Four patterns split most of the volume in Houston. First, in-slab copper hot-water pinholes — Sun Belt copper-in-slab pathology with Houston's 9 gpg moderately hard water as the corrosion driver. Second, attic supply-line failures — Texas builders' attic-routing convention applies in Houston too, and aging plus the rare hard freeze (Uri 2021 was a major event) produce attic ruptures. Third, subsidence-cracked supply and sewer laterals — Houston's documented 1-3 inches per year of land subsidence in some sectors stresses buried pipe over decades. Fourth, post-flood slow leaks — Hurricane Harvey, Beryl, and earlier events caused fixture and supply damage that weeps for weeks before being discovered, often masked by the visible flood remediation work.

How well does FLIR thermal imaging work in Houston?

For in-slab hot-line leaks in Houston, FLIR localizes within 12-18 inches about 85-92% of the time — same range as Phoenix and Dallas. For attic supply leaks, FLIR is highly effective in summer (130-150°F attic ambient makes a cold-water leak read as sharp contrast) and less so in winter. For subsidence-related lateral cracks, FLIR is generally not the right tool — sewer-camera inspection is the diagnostic of record because the failure is in buried drain or supply pipe well below thermal-imaging range. A skilled Houston tech matches the tool to the suspected failure mode rather than reaching for the camera reflexively, especially when the symptom suggests subsidence or post-flood involvement.

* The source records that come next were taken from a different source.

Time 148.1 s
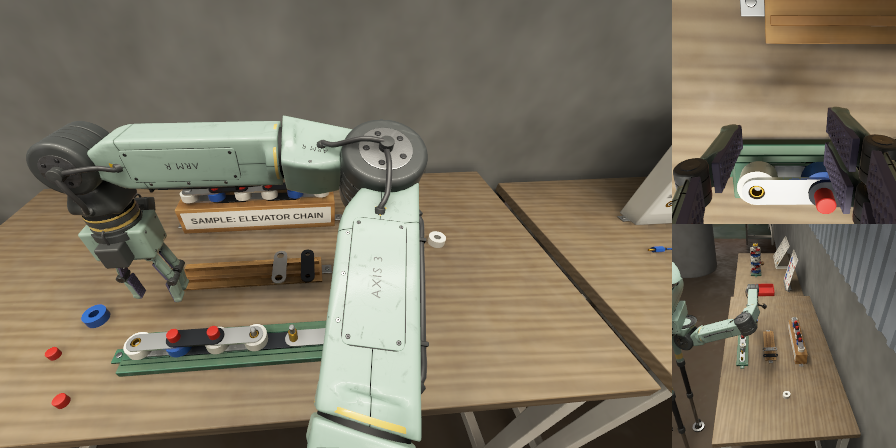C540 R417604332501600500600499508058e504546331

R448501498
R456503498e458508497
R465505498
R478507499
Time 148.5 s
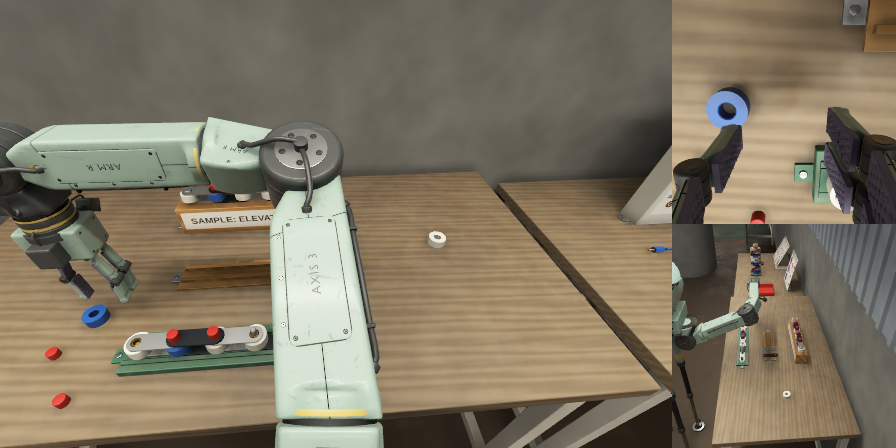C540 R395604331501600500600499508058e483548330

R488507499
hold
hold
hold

Is a system-wide pressure test worth doing in a Houston home?

For Houston homes with one confirmed slab or attic leak, a system-wide pressure test ($175-$310) is informative because failure clustering is common — Houston water hardness drives copper pinhole formation in groups, and subsidence stresses buried pipe in patterns. The test isolates each branch and holds 80 psi for 15 minutes per branch. For homes that have experienced major flood events (Harvey, Beryl), the pressure test is also a useful post-flood condition assessment regardless of any current symptom — flood-related pipe damage often manifests as small leaks weeks or months later, and pre-emptive testing catches them before they cause secondary damage. Permit fees ($135) apply to repair only.

Are AlertPlumber-matched Houston plumbers actually verified by TSBPE?

The eLocal network's verification process applies to every Houston-area plumber routed by AlertPlumber — they confirm active Texas State Board of Plumbing Examiners license — Master Plumber, Journeyman, or Tradesman with appropriate supervision — verified against the TSBPE database (27,810 active verified plumbers statewide). Leak detection and all repair work fall within the TSBPE licensed scope; no separate detection-specific license exists in Texas. AlertPlumber re-verifies license status at routing time, so an expired or suspended license cannot accept the lead. The contractor's name and TSBPE license number are provided on the live callback for independent verification on the TSBPE public license-search portal. Master Plumber RMP designation is flagged for any work requiring permit signoff with the City of Houston.